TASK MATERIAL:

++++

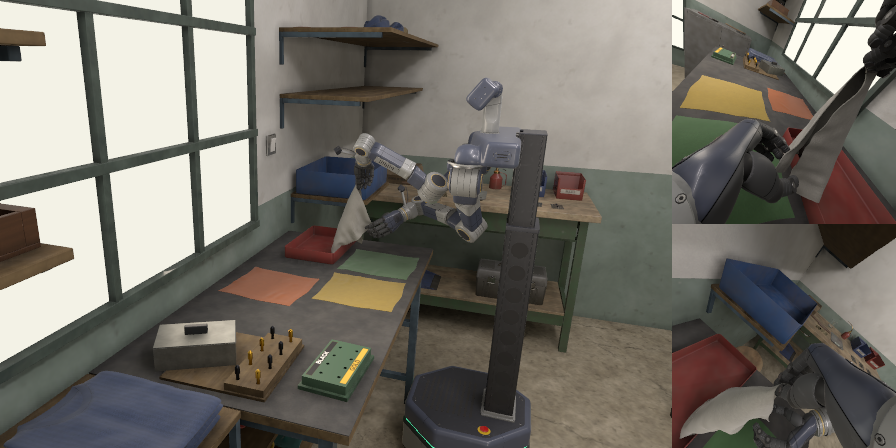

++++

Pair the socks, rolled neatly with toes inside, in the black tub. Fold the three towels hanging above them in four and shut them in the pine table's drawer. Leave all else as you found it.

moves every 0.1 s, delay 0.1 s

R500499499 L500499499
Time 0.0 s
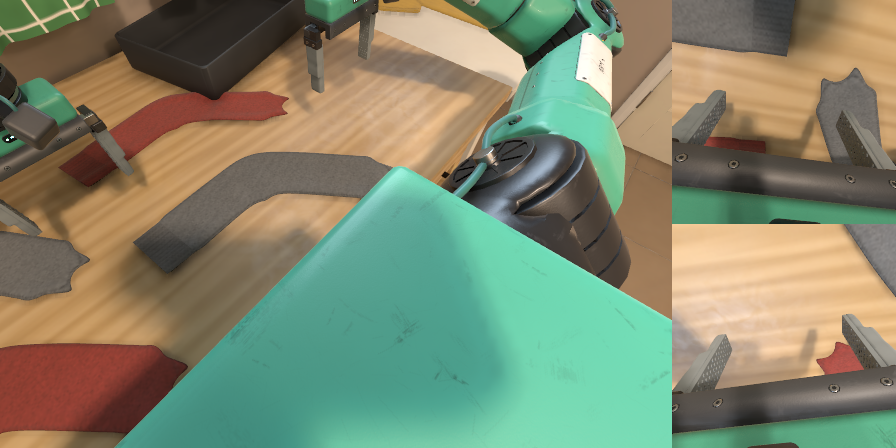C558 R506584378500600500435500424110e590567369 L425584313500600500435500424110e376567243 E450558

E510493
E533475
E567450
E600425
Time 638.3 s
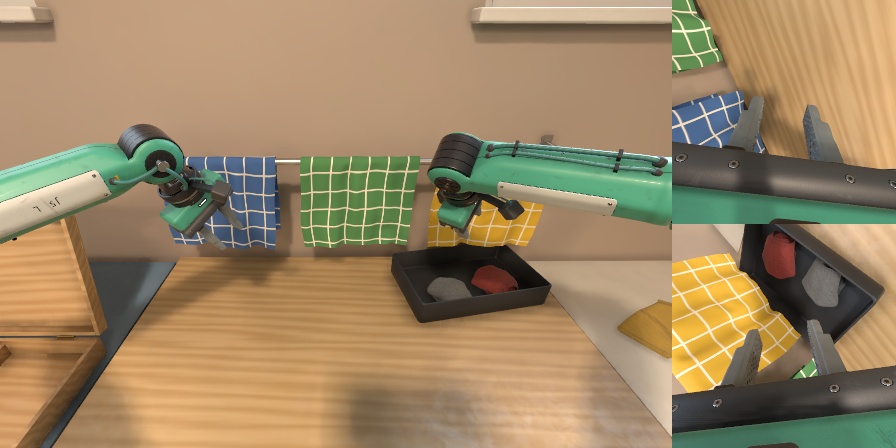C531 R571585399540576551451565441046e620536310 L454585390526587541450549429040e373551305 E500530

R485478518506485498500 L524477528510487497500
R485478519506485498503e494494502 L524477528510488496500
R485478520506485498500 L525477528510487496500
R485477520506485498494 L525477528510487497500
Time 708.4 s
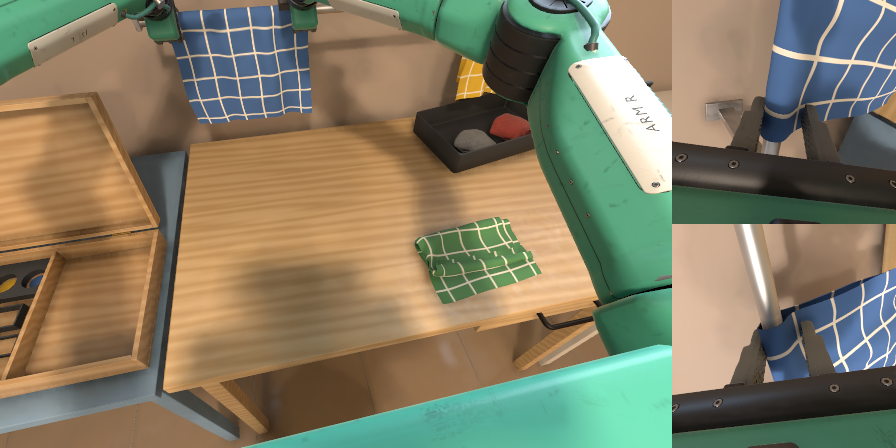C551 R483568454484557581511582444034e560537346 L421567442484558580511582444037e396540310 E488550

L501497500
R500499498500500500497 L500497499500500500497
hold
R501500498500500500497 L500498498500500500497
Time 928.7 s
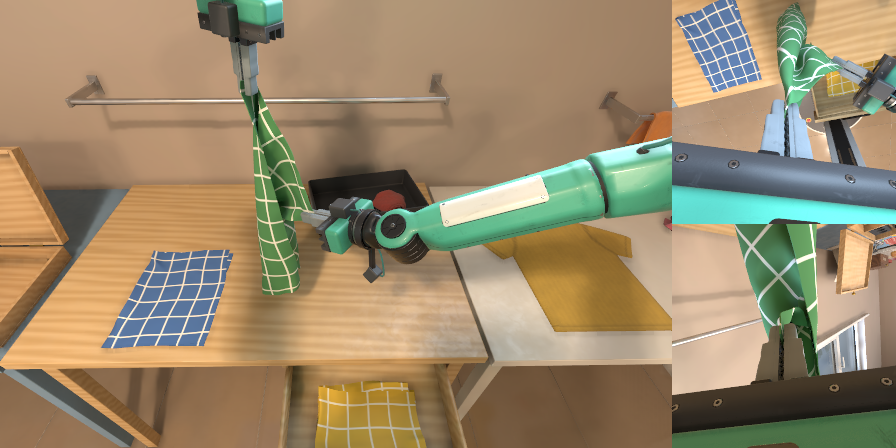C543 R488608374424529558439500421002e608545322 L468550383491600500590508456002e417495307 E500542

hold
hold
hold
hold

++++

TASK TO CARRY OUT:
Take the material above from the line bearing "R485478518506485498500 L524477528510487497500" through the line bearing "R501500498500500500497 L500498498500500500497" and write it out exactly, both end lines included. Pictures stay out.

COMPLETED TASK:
R485478518506485498500 L524477528510487497500
R485478519506485498503e494494502 L524477528510488496500
R485478520506485498500 L525477528510487496500
R485477520506485498494 L525477528510487497500
Time 708.4 s
C551 R483568454484557581511582444034e560537346 L421567442484558580511582444037e396540310 E488550

L501497500
R500499498500500500497 L500497499500500500497
hold
R501500498500500500497 L500498498500500500497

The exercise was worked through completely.